As staged at MASS MoCA last Saturday, the Gustafer Yellowgold experience is a bit like a PowerPoint presentation given by a member of the Elephant 6 collective. Taylor’s own—quite charming—illustrations are projected on a screen before which he and his co-vocalist, Rachel Loshak, sing introductions to Gustafer Yellowgold and his friends: the eel, Slimothy; the friendly, flightless pterodactyl, Forrest Applecrumbie; the pet dragon, Asparagus; and Gustafer’s brother, Ben, inventor of both the hot-cheese cannon and rocket shoes.
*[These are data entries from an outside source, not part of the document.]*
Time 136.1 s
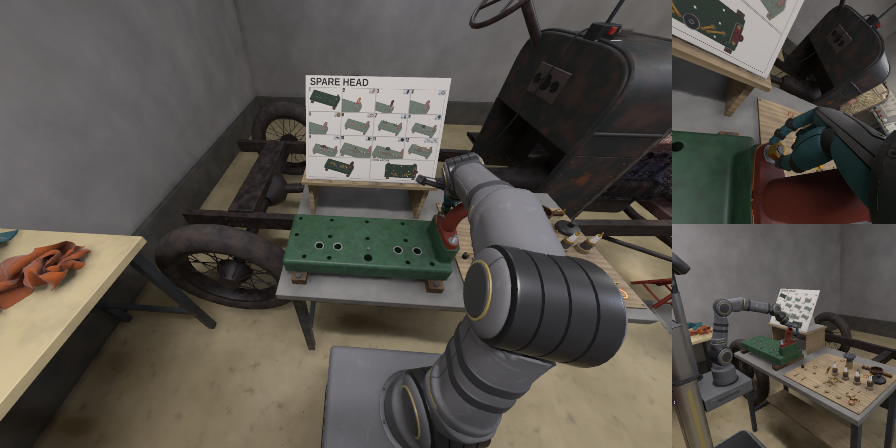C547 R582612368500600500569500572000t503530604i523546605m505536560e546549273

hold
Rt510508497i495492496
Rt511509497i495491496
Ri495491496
If it sounds a little silly, it, of course, is. What do you expect at an 11 AM performance? The Ring Cycle? Taylor’s lyrics are gently surreal and playful (Gustafer’s hobby, we’re told, thusly, is pouncing on pastries: “I jump on cake, from high above/I step on pie, so warm and lovely/It’s mine to punt, vanilla bundt/All freshly baked, I’m on your cake.”) The songs are catchy and twee, without being cloying or insulting. Taylor’s stage presence is low-key and wry without being snide. (At one point he commended an elementary-school-age audience member for a quip by saying, “Nice one. In the comedy biz, that’s known as a ‘callback.’ ”)

If there is any problem with Gustafer Yellowgold it’s in the show’s easygoing nature. The songs do introduce the characters, but the show doesn’t do much more with them. We learn that Gustafer lived on the sun, then came to Minnesota in search of a more varied climate; we know that he’s got some unusual pets, and that his brother is a bit of a eccentric. We’re given this info in colorful and eminently hummable ways. But then nothing happens. Easygoing is great; aimless, not so much. I found myself waiting for the point, the lesson—something about making friends, appreciating differences, something After School Special-ish.

Then again, my Neutral Milk Hotel albums didn’t teach me how to share. So, maybe I’m missing the point. And it should be noted that my daughter is still singing that one about the eel.

—John Rodat

PHOTO: John Whipple

Hello, My Name Is . . .

The Capital Region’s own Blotto, in one of their not-infrequent reunions, performed in Troy’s Monument Square Saturday afternoon as one of the many musical acts at the 4th Annual River Street Festival. An estimated 20,000 people passed through, soaking in the sun, sights and sounds at the daylong, family-friendly bash. Other acts included geek-pop elder statesmen They Might Be Giants and Australian-American rockers Mink.